This season, Paris is staging more than just runway shows. From a sweeping retrospective of Paul Poiret at the Musée des Arts Décoratifs to a graceful tribute to ballet at Galerie Dior and an exploration of movement at Palais Galliera, the city’s top fashion museums are offering a cultural itinerary as chic as the couture on display. Whether you’re drawn to the glamour of early 20th-century design or curious about how fashion adapts to the rhythms of modern life, these three exhibitions promise a stylish detour through fashion history.

 

Dior and Dance

La Galerie Dior, the museum-like space at 30 Montaigne devoted to the house’s history, has opened a new exhibition tracing the brand’s decades-long dialogue with the arts, this time with a spotlight on dance. Around 150 haute couture looks, original sketches, photographs, and archival documents chart Dior’s story from its founding in 1947 to today, highlighting how movement and performance have shaped its designs.

For the first time, an entire gallery is dedicated to ballet, recalling Christian Dior’s own foray into costume design for Roland Petit’s Treize Danses in 1947, as well as Maria Grazia Chiuri’s work for Sharon Eyal and Gai Behar’s contemporary piece Chapter 3: The Brutal Journey of the Heart in 2019. The show unfolds across thirteen themed sections, from the romance of gardens to the drama of balls, revealing the craft, imagination, and evolving spirit of the ateliers at 30 Montaigne.

La Galerie Dior (11, rue François-Ier, Paris 8) is open from 11 am to 7 pm, every day except Tuesday. Last admission is at 5:30 pm. Online reservation is recommended on galeriedior.com.

 

Fashion on the Move #3, Palais Galliera

Peter Knapp, Rita Scherrer à St-Moritz , VdeV, 1970.

 

At Palais Galliera’s Gabrielle Chanel galleries, the third chapter of its Fashion on the Move series focuses on winter sports and the evolution of fashion in motion. On view until October 12, 2025, the exhibition traces how sporting activities, once the domain of England’s 18th-century aristocracy, sparked a centuries-long transformation in clothing and cultural attitudes toward the body.

Through archival pieces from the museum’s collection, alongside select contemporary loans, the show explores the rise of sportswear, the shift in women’s clothing for physical activity, and how athletic aesthetics reshaped ideas of beauty and mobility. It’s a thoughtful look at how fashion has adapted to movement, reflecting both the demands of sport and the changing ideals of freedom, health, and style.

 

Paul Poiret: Fashion is a Feast

Thérèse Bonney (1894-1978).

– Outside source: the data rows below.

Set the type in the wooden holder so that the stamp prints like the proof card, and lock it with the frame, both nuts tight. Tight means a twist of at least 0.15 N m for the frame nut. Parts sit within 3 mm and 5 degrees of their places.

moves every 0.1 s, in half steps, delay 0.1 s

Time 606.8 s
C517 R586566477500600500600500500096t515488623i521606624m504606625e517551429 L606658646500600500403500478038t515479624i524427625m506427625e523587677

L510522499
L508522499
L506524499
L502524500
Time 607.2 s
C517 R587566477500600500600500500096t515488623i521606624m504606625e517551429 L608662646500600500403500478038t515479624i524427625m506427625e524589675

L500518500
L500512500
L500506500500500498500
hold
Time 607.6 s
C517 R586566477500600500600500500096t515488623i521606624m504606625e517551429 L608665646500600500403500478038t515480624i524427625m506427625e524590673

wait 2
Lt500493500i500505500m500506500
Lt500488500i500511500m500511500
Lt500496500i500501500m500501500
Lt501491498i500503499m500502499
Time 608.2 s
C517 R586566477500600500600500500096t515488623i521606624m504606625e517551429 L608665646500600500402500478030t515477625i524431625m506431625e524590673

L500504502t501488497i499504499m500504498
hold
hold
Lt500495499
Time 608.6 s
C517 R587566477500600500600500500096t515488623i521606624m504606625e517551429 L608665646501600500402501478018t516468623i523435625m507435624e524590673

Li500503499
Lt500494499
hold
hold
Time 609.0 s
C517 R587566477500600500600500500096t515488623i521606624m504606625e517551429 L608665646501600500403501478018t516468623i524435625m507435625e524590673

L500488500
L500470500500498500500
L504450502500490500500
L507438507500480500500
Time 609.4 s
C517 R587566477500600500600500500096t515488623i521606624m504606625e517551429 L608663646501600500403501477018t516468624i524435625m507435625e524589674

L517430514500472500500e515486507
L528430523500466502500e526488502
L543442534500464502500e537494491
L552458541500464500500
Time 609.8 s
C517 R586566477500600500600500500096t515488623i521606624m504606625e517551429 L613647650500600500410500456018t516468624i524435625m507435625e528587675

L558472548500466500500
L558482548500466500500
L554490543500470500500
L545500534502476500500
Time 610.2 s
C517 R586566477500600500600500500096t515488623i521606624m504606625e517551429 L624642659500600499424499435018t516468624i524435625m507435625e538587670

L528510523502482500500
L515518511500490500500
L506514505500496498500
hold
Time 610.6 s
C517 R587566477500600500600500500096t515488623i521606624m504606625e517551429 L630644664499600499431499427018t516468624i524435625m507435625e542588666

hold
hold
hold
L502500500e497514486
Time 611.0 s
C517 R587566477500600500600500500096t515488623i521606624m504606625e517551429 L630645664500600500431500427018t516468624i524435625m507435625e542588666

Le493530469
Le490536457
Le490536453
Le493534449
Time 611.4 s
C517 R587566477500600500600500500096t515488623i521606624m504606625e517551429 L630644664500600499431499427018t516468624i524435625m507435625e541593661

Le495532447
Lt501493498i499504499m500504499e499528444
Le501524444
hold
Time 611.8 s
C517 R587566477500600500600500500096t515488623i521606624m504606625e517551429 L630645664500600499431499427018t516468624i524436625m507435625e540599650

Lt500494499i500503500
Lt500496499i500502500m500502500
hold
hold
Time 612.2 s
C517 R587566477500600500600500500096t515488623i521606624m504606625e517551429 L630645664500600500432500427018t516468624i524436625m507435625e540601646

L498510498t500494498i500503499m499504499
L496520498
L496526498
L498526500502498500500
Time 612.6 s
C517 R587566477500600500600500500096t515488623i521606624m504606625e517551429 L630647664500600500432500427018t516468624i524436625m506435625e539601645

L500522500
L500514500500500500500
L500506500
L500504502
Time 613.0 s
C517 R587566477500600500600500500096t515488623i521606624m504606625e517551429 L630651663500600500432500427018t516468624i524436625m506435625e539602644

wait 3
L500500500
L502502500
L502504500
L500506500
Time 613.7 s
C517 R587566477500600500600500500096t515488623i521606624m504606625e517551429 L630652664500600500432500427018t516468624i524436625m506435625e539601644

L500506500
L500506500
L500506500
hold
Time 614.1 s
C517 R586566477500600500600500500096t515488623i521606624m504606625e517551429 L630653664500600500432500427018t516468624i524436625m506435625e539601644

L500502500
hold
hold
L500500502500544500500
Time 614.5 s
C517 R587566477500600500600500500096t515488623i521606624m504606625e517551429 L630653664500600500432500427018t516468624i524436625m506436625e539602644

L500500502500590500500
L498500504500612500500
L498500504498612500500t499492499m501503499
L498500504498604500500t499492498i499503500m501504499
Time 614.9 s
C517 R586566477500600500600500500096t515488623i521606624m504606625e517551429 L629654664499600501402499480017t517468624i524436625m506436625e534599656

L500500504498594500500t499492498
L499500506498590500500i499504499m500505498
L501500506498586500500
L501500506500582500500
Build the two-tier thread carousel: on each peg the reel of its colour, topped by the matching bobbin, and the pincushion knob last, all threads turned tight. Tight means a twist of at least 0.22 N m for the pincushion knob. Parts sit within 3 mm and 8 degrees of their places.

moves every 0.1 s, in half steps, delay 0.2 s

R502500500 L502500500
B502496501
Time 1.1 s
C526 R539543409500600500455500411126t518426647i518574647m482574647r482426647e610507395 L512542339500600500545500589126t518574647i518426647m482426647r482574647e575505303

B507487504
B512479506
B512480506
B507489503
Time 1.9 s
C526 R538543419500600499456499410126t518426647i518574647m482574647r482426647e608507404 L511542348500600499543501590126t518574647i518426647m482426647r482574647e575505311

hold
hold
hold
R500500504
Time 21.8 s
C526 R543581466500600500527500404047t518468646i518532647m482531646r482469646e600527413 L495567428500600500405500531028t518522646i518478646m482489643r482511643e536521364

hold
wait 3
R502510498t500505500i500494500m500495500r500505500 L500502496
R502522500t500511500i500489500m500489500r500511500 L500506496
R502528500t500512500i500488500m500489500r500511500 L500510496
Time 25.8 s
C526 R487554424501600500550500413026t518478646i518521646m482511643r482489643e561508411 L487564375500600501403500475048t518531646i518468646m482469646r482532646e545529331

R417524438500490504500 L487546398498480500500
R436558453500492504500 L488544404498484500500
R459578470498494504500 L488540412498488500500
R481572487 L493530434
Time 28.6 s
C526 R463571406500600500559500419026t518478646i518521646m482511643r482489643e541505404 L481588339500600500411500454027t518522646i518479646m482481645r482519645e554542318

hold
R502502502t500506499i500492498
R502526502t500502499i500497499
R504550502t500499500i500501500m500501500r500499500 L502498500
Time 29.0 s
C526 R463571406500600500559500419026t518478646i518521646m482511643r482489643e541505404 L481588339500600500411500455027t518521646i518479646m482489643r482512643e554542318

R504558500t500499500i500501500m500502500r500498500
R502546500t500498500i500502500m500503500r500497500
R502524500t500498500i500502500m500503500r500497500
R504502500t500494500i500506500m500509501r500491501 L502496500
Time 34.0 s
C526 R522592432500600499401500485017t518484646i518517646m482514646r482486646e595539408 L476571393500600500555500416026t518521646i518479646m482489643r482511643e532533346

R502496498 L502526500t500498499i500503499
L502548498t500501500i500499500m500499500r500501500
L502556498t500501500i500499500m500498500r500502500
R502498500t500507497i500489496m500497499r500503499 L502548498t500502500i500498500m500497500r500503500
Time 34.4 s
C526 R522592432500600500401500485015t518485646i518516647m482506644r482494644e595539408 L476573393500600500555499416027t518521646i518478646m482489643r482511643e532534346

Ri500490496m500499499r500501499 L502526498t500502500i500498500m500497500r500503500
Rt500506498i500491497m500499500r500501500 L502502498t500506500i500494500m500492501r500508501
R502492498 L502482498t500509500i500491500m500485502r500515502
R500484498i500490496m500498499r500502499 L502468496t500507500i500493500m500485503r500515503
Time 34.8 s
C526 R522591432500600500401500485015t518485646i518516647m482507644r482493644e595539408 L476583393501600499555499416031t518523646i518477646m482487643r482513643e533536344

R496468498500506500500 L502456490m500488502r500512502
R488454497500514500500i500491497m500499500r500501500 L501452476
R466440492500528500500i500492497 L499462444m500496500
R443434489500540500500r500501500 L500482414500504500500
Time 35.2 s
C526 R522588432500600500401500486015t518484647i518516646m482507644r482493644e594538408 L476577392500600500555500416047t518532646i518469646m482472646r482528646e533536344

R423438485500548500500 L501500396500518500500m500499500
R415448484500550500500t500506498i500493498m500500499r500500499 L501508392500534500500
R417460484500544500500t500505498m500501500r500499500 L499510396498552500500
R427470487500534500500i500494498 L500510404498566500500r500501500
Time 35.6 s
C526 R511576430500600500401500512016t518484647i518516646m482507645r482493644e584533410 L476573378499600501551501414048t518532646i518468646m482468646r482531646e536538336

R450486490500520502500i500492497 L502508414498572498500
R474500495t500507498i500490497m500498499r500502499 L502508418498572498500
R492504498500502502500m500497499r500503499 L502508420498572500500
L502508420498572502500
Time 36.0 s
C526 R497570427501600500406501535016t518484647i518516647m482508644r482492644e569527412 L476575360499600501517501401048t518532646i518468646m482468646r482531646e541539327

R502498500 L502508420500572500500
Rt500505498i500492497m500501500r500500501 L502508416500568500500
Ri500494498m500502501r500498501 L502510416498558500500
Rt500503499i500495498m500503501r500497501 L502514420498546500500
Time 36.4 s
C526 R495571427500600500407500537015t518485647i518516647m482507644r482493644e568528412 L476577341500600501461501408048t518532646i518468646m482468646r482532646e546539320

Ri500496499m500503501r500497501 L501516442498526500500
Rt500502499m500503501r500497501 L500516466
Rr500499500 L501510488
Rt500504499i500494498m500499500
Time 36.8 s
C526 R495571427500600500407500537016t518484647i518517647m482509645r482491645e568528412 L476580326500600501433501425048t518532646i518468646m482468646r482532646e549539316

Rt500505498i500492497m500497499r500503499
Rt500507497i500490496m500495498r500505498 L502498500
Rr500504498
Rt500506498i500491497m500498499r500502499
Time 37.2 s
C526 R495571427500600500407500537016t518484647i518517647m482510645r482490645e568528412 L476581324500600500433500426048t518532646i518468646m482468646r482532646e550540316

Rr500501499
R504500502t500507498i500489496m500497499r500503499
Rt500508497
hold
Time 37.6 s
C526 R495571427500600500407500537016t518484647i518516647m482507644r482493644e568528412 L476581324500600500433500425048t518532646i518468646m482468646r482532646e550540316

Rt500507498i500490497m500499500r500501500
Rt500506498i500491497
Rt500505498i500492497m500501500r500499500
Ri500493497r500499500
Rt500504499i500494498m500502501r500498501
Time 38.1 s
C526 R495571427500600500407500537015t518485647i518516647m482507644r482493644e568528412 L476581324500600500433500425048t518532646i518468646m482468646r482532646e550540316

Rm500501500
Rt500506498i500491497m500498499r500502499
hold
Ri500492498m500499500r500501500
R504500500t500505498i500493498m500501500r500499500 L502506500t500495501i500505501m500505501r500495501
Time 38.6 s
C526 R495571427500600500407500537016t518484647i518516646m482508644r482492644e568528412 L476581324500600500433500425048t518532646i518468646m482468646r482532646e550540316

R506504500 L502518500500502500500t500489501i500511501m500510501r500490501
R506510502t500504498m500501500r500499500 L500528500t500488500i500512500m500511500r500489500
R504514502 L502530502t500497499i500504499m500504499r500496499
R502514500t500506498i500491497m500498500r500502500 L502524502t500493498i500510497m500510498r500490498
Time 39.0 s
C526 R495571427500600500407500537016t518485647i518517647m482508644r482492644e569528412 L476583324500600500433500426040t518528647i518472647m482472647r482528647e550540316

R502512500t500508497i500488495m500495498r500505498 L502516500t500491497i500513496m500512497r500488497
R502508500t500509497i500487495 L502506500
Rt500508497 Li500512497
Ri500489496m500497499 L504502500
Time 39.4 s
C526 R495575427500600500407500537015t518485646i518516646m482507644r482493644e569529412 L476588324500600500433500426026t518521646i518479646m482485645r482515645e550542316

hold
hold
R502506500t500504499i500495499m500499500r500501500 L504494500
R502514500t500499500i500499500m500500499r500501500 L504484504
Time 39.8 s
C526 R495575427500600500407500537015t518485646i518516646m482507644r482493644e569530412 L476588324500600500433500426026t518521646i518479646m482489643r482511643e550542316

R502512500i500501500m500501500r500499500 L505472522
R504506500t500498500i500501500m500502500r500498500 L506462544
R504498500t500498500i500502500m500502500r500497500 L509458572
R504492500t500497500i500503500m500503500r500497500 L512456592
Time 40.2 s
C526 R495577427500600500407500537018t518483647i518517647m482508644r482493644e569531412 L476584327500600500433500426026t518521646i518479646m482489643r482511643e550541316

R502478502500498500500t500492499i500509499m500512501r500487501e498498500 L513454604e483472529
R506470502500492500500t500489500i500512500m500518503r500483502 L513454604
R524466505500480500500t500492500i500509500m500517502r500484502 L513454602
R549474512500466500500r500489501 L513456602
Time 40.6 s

Paul Poiret and model Renée in the salons of his couture house, 1 rond-point des Champs-Elysées. 1927. Gelatino silver bromide print by ARCP, [198.], from the negative. Bibliothèque historique de la Ville de Paris.

 

Known as the couturier who liberated women from the corset, Paul Poiret helped usher in the modern era of fashion with designs that celebrated movement, color, and theatrical flair. This sweeping retrospective—his first major monograph at the museum and in Paris—traces the arc of his revolutionary career, from his early work with Doucet and Worth to the launch of his own house in 1903. Through over 550 works, including garments, accessories, perfume bottles, and archival images, the exhibition offers a window into Poiret’s maximalist imagination and his collaborations with artists like Raoul Dufy and Georges Lepape.

George Barbier — Cover of Les Modes magazine April 1912 Paris, Manzi, Joyant et Cie, 1912 Gravure © Les Arts Décoratifs

 

Visitors are immersed in the many worlds he bridged: from Belle Époque salons and Ballets Russes-inspired silhouettes to his fantastical parties and pioneering ventures in home decor and fragrance. The show also touches on Poiret’s lesser-known legacy as a creative director avant la lettre—an orchestrator of total aesthetic experiences whose influence can be seen in everyone from Christian Dior to John Galliano.

Paul Poiret: Fashion is a Feast is on view until January 11, 2026, at the Musée des Arts Décoratifs in Paris.